While growth is still stuck around three-year lows, the official figure for the three months to June marked a small improvement on the previous quarter's 5.3% expansion and marginally outpaced market forecasts.
The figure for the first financial quarter "gives reason to be cautiously optimistic that growth may have bottomed out, barring a further worsening of the debt crisis in Europe," said HSBC's chief India economist Leif Eskesen.
Agricultural output rose by 2.9%, while industrial production remained broadly unchanged at 0.8% expansion, as did services at 7.4%, the data from the national statistics office showed.
But not everyone believed the worst was over for Asia's third-largest economy, which has been hit by high interest rates, declining investor confidence, political policy paralysis, stalled economic reforms and the global downturn.
Private consumption growth -- a measure of consumer spending -- was just 3.9% -- the lowest figure since early 2003 -- according to HSBC.
"The last and largest bastion of growth, private consumption, is finally crumbling," said Ajay Bodke, investment strategy head at Prabhudas Lilladher, saying he expected "a rough ride for the next couple of quarters."
Business leaders, too, clamored for action by the Congress-led government and the central bank to stimulate growth.
"The numbers leave no doubt about the criticality of the situation," said Chandrajit Banerjee, director general of the Confederation of Indian Industry, appealing for "coordinated monetary and fiscal intervention."
But Prime Minister Manmohan Singh's government, also reeling from a string of political scandals, has little room to increase spending to spur growth due to its ballooning current account and fiscal deficits.
Social spending soared by 7.9% in the quarter, up from 3.25% growth a year earlier, underscoring worries about the government's huge subsidy bill to support India's hundreds of millions of poor.
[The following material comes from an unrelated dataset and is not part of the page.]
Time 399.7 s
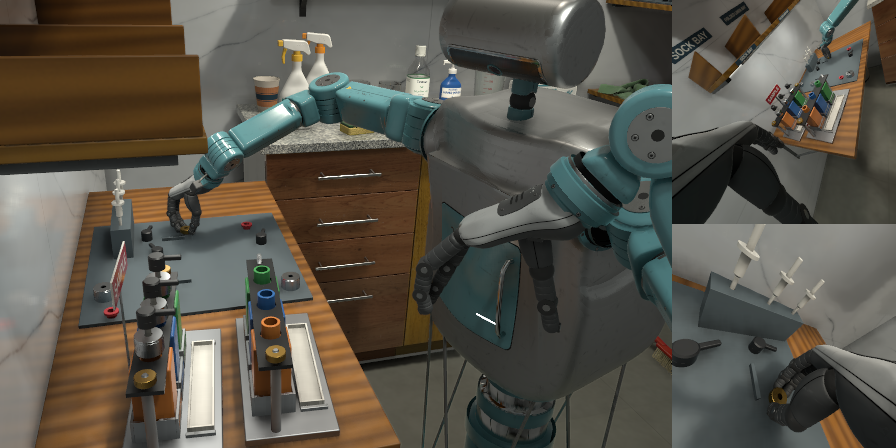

While other central banks globally have been easing rates to revive their troubled economies, India's hawkish central bank has kept borrowing costs on hold since April -- when it cut them for the first time in three years.
"Some sacrifice of growth in inevitable, a necessary price we have to pay to bring down inflation" which is still "high and persistent," central bank Governor D. Subbarao said earlier this week.
Economists said the better-than-expected growth data made chances of a further immediate rate cut even less, sending shares down around one percent.
The new figures came days after India quietly revised past gross domestic product (GDP) data -- a move critics said raised questions about the reliability of the nation's statistics and could hurt the investment climate.
"The revision in GDP numbers has created concern for industry especially in a global environment where investment sentiments are low," said CII's Banerjee.
"Such large-scale revision in GDP numbers can affect the certainty in investment decisions."